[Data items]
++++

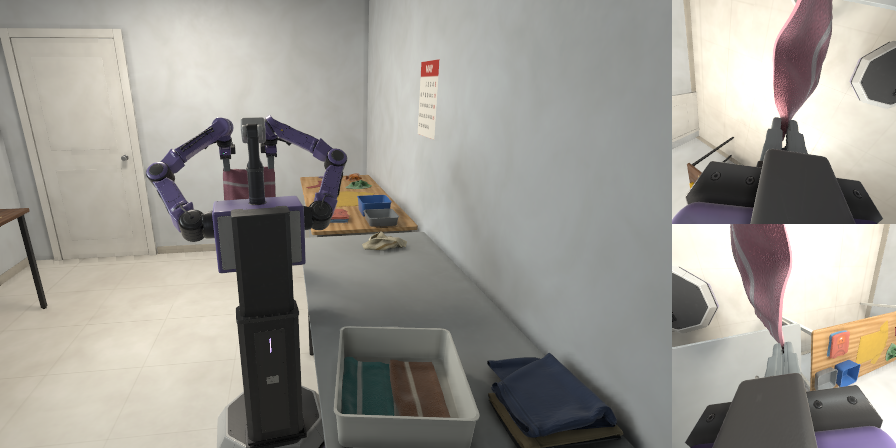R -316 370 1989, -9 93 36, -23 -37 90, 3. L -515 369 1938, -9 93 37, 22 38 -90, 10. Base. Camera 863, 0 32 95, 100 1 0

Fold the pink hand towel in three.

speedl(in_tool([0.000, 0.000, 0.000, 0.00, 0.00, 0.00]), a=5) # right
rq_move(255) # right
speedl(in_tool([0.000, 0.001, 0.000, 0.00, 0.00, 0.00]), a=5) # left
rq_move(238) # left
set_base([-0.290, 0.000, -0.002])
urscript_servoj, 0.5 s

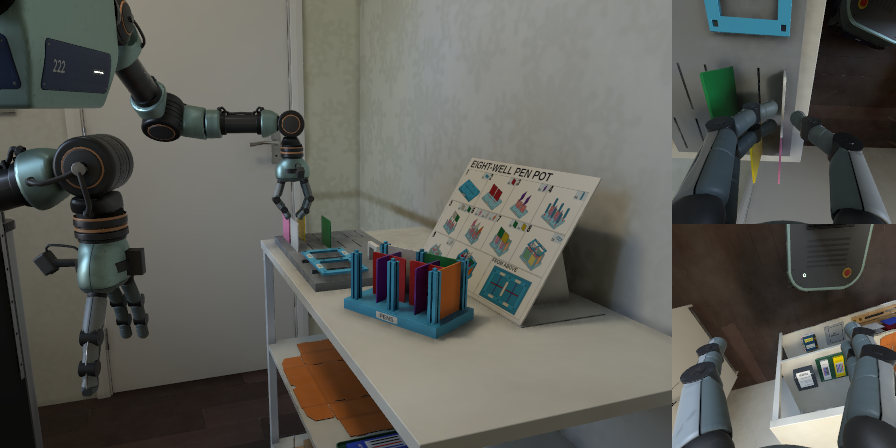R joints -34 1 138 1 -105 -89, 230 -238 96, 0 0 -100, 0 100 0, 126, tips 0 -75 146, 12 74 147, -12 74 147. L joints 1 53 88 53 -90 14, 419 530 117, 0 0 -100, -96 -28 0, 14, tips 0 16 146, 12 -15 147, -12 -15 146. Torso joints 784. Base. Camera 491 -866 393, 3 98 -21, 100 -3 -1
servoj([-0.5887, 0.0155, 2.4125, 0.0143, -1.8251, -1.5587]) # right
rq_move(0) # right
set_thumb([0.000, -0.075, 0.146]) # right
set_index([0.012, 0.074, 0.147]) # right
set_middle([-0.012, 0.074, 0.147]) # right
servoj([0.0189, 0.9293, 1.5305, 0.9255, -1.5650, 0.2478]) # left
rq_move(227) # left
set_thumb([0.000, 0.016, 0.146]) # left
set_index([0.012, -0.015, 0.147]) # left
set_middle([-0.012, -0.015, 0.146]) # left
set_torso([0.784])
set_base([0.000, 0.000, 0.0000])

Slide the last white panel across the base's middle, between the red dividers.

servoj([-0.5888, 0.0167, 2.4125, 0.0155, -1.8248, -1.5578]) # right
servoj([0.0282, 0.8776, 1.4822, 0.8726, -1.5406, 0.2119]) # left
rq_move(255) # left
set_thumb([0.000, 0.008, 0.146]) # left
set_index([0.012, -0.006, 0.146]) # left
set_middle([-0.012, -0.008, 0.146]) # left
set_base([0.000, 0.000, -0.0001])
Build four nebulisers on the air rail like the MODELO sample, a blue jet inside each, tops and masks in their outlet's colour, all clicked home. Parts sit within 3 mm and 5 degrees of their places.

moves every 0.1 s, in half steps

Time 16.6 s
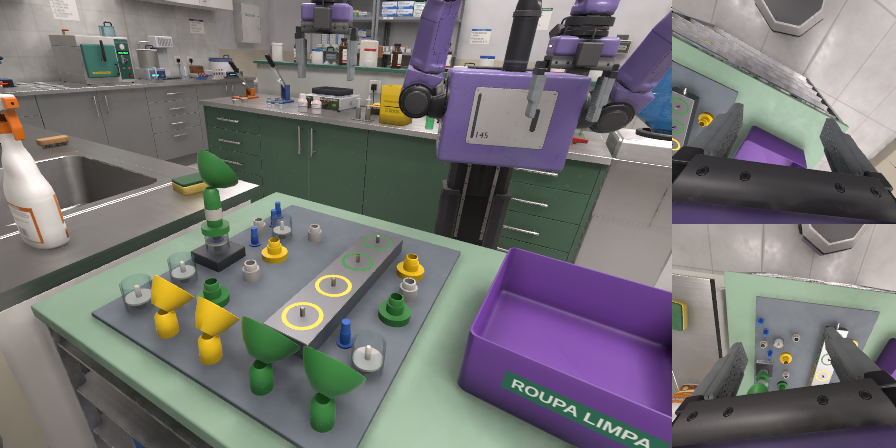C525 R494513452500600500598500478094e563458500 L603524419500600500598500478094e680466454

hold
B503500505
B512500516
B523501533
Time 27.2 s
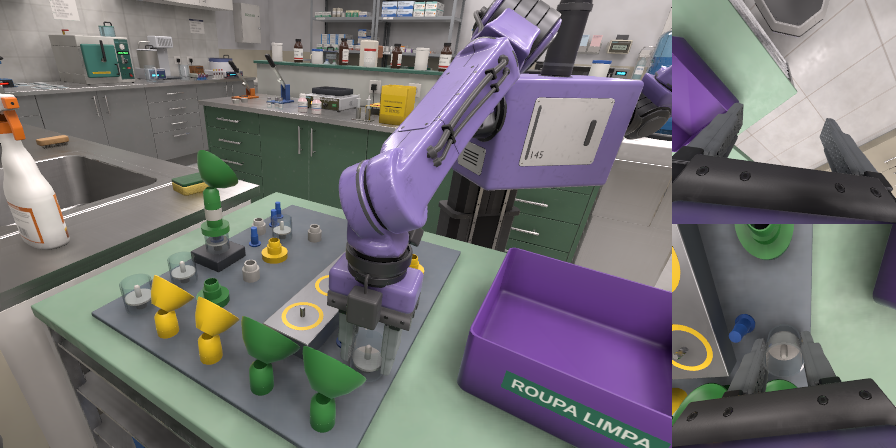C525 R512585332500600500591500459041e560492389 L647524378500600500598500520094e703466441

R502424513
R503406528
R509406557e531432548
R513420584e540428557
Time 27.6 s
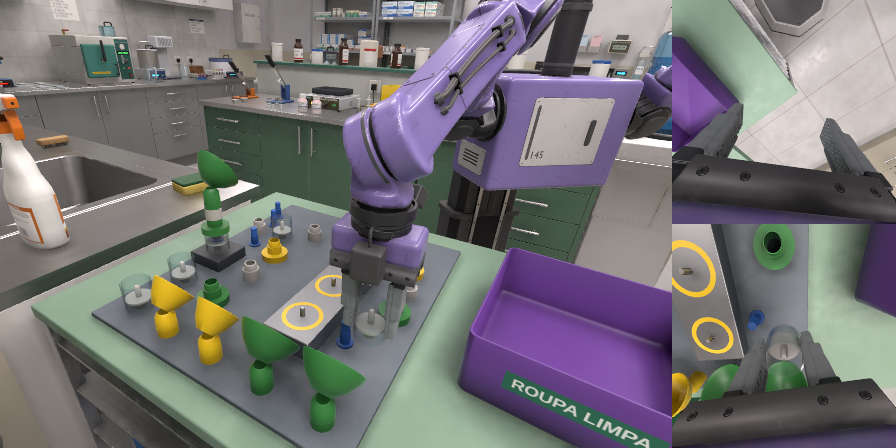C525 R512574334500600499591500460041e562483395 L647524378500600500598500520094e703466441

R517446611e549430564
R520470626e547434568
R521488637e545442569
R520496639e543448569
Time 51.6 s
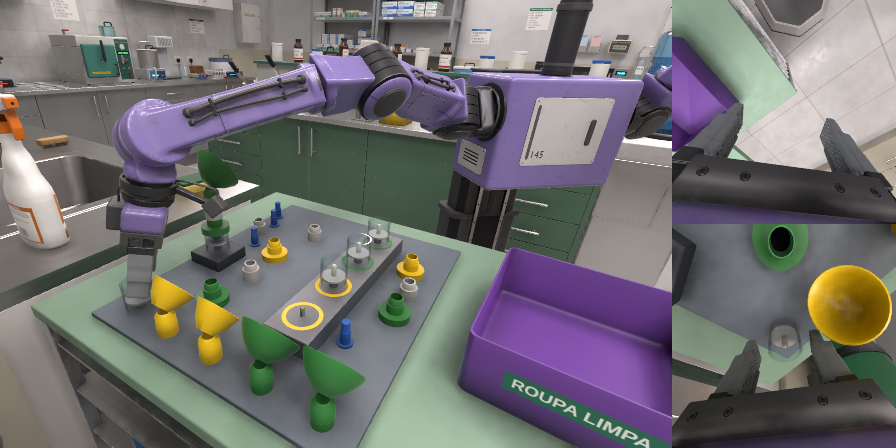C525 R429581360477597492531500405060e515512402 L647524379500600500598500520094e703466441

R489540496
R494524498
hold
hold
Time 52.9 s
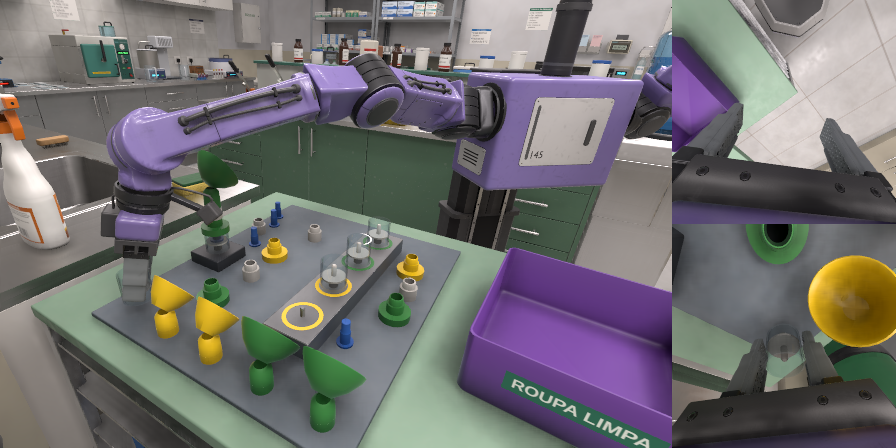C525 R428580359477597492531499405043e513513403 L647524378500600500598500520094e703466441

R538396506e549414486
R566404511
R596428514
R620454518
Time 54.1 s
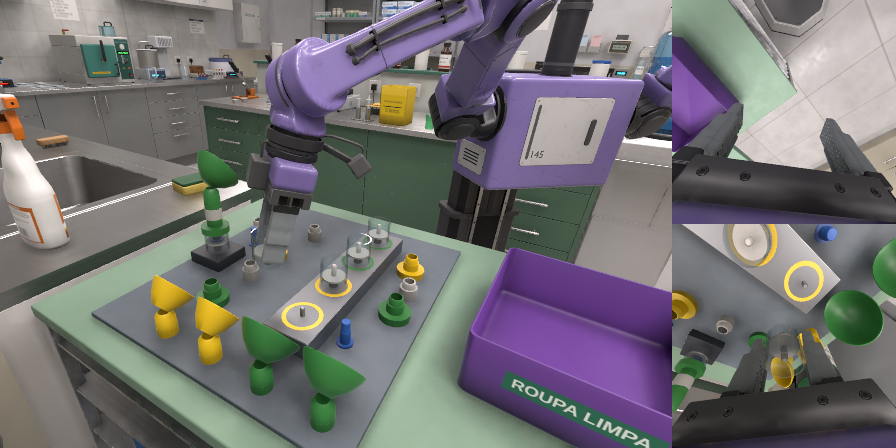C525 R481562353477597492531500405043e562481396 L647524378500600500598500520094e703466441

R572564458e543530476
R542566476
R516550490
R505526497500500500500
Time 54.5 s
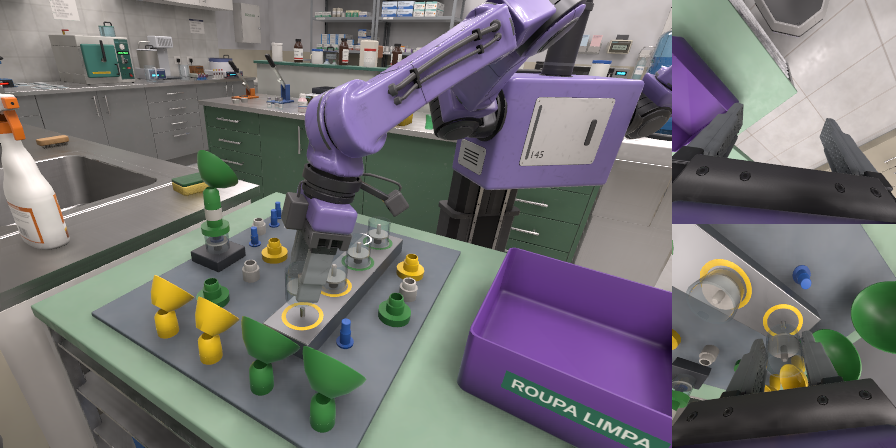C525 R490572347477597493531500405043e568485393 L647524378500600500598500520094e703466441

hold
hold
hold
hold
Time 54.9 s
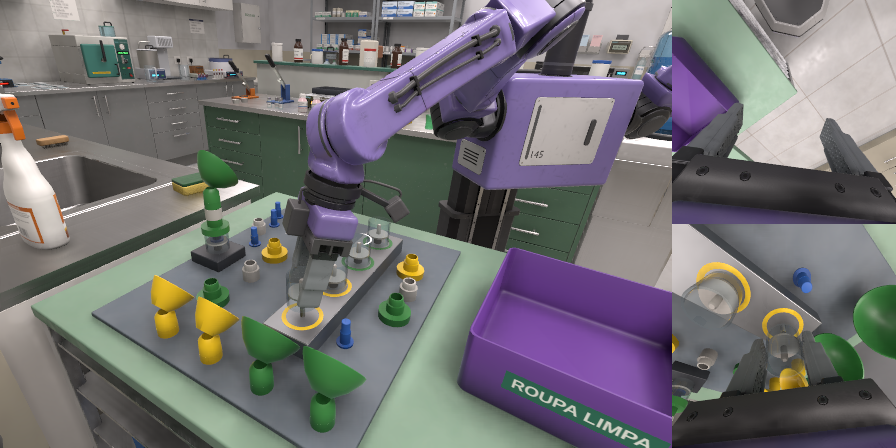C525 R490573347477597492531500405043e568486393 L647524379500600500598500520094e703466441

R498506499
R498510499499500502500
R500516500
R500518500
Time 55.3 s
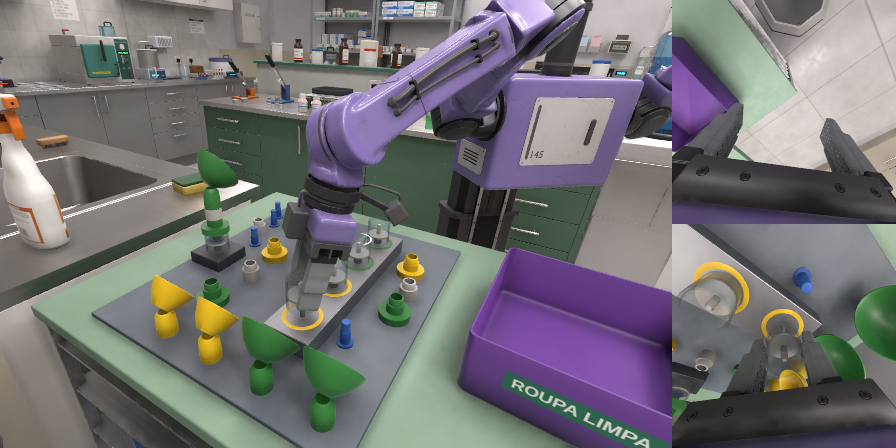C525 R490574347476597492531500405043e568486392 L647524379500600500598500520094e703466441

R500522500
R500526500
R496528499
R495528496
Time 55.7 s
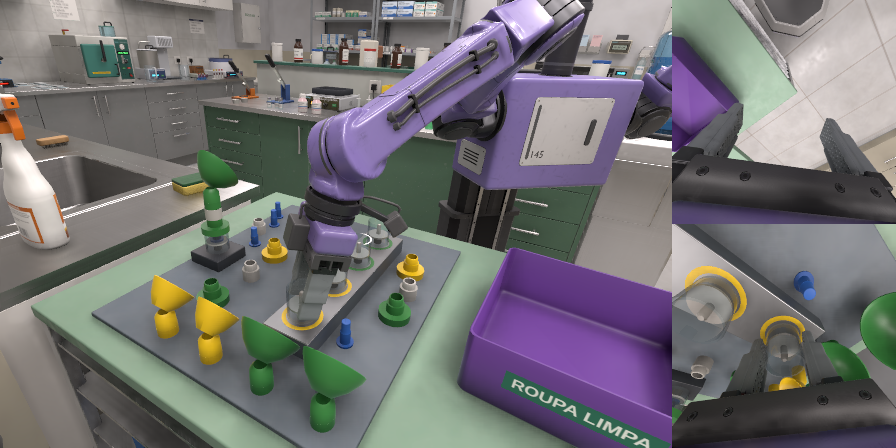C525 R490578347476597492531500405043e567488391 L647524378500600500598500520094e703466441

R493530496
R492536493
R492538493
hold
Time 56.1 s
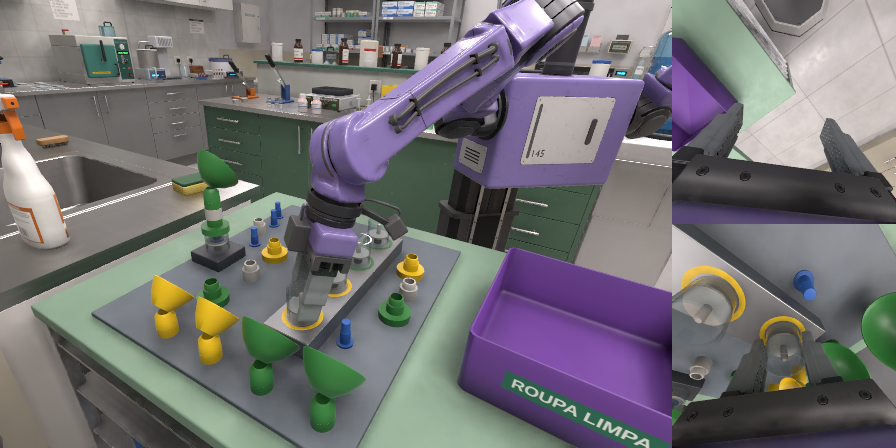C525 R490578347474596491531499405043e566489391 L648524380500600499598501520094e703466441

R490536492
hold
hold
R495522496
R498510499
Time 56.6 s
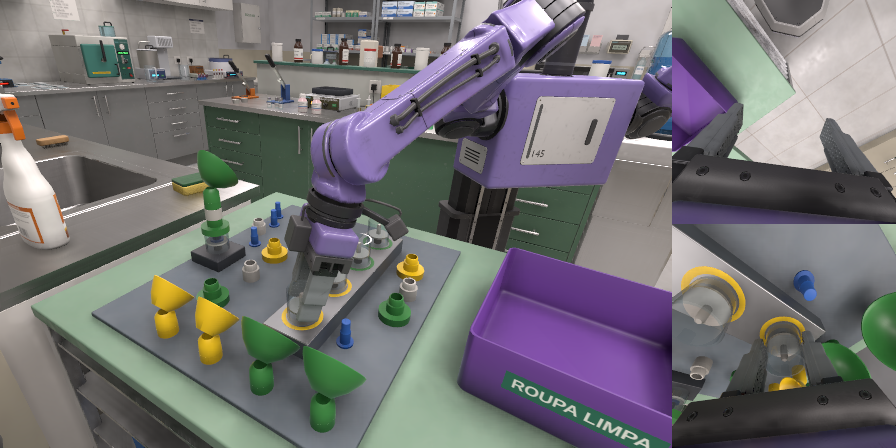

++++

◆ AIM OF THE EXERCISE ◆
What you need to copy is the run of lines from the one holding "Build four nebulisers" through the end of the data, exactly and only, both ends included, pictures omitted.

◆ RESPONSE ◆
Build four nebulisers on the air rail like the MODELO sample, a blue jet inside each, tops and masks in their outlet's colour, all clicked home. Parts sit within 3 mm and 5 degrees of their places.

moves every 0.1 s, in half steps

Time 16.6 s
C525 R494513452500600500598500478094e563458500 L603524419500600500598500478094e680466454

hold
B503500505
B512500516
B523501533
Time 27.2 s
C525 R512585332500600500591500459041e560492389 L647524378500600500598500520094e703466441

R502424513
R503406528
R509406557e531432548
R513420584e540428557
Time 27.6 s
C525 R512574334500600499591500460041e562483395 L647524378500600500598500520094e703466441

R517446611e549430564
R520470626e547434568
R521488637e545442569
R520496639e543448569
Time 51.6 s
C525 R429581360477597492531500405060e515512402 L647524379500600500598500520094e703466441

R489540496
R494524498
hold
hold
Time 52.9 s
C525 R428580359477597492531499405043e513513403 L647524378500600500598500520094e703466441

R538396506e549414486
R566404511
R596428514
R620454518
Time 54.1 s
C525 R481562353477597492531500405043e562481396 L647524378500600500598500520094e703466441

R572564458e543530476
R542566476
R516550490
R505526497500500500500
Time 54.5 s
C525 R490572347477597493531500405043e568485393 L647524378500600500598500520094e703466441

hold
hold
hold
hold
Time 54.9 s
C525 R490573347477597492531500405043e568486393 L647524379500600500598500520094e703466441

R498506499
R498510499499500502500
R500516500
R500518500
Time 55.3 s
C525 R490574347476597492531500405043e568486392 L647524379500600500598500520094e703466441

R500522500
R500526500
R496528499
R495528496
Time 55.7 s
C525 R490578347476597492531500405043e567488391 L647524378500600500598500520094e703466441

R493530496
R492536493
R492538493
hold
Time 56.1 s
C525 R490578347474596491531499405043e566489391 L648524380500600499598501520094e703466441

R490536492
hold
hold
R495522496
R498510499
Time 56.6 s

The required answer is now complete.